Star Wars is a much-beloved franchise. People around the world love it, and for good reason. Among its many strengths is the fact that it is endlessly quotable. Star Wars quotes are on everything from t-shirts to mugs to bodies (in the form of tattoos). Many have simply become a part of the English language or even band names.

But not all Star Wars dialogue is made equal. The franchise has its fair share of dud lines that make very little sense. Others are just plain bad. We’ve looked at some bad lines from the Prequels already.

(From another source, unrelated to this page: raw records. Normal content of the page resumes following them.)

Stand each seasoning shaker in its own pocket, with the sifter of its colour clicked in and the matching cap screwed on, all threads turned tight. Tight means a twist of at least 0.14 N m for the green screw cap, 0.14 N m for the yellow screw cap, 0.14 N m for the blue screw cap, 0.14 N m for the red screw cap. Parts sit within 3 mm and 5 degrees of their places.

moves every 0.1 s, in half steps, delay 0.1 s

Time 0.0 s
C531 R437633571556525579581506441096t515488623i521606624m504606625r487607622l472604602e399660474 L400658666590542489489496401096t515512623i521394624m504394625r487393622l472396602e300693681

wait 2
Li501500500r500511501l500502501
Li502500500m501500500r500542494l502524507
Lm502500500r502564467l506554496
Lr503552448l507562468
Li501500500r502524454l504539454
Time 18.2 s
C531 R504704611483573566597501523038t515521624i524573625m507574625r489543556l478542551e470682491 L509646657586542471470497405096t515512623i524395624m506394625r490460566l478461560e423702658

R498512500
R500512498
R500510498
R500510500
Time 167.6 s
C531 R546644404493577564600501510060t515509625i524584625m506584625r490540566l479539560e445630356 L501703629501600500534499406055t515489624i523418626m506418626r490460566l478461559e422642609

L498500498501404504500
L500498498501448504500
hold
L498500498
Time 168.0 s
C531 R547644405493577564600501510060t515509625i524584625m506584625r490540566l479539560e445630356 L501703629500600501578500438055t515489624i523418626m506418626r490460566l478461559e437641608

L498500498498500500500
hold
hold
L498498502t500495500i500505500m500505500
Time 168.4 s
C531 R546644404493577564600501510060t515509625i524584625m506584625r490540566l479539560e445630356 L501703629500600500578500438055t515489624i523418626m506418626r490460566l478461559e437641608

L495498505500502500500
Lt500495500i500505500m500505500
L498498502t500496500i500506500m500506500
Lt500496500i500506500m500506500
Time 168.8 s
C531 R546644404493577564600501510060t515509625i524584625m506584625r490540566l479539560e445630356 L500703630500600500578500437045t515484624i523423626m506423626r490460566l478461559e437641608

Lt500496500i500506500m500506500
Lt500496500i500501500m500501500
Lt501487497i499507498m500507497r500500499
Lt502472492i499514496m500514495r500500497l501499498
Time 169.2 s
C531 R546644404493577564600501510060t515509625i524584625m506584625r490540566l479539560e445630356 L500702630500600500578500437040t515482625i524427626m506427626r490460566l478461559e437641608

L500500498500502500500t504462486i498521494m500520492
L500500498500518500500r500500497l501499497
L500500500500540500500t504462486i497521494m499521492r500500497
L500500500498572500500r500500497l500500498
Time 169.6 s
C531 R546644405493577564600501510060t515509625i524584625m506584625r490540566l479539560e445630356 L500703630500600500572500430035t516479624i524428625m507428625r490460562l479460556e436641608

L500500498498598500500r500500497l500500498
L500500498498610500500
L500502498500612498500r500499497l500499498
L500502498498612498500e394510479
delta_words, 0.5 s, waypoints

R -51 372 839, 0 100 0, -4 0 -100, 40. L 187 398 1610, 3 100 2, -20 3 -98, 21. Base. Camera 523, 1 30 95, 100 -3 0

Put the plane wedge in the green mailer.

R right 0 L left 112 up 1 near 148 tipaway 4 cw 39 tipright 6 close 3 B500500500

And there are some even worse lines from Disney’s Sequels.

Worst Line #1

“You got a boyfriend? A cute boyfriend?” – The Force Awakens

In the midst of a tense scene and while trying to decide what to do, Finn starts interrogating Rey Skywalker. He wants to know why she would want to return to Jakku. I guess that’s fair. He first asks if she has a family. Pretty normal. Then if she has a boyfriend. Finn then doubles down, asking if she has a cute boyfriend. It’s just weird and off and a little stalkery. It really is one of the worst lines in the sequel trilogy.

Worst Line #2

“They fly now.” – The Rise Of Skywalker

Ugggggggh. This line from The Rise of Skywalker was plastered all over the trailers. Because of this, even before the movie came out, it was one of the worst lines in the sequel trilogy. It’s bad on so many levels. It attempts humor with a pretty basic and uninspired rule of three repetitions. It also just makes zero sense. Jump packs and people who can fly with them are not rare in Star Wars. Clone Troopers did it in the Clone Wars. Mandalorians have done it for decades. Even Stormtroopers have a long history of doing it. It’s not a new or surprising thing. Y’all flight wars in the STARS. Flight is normal.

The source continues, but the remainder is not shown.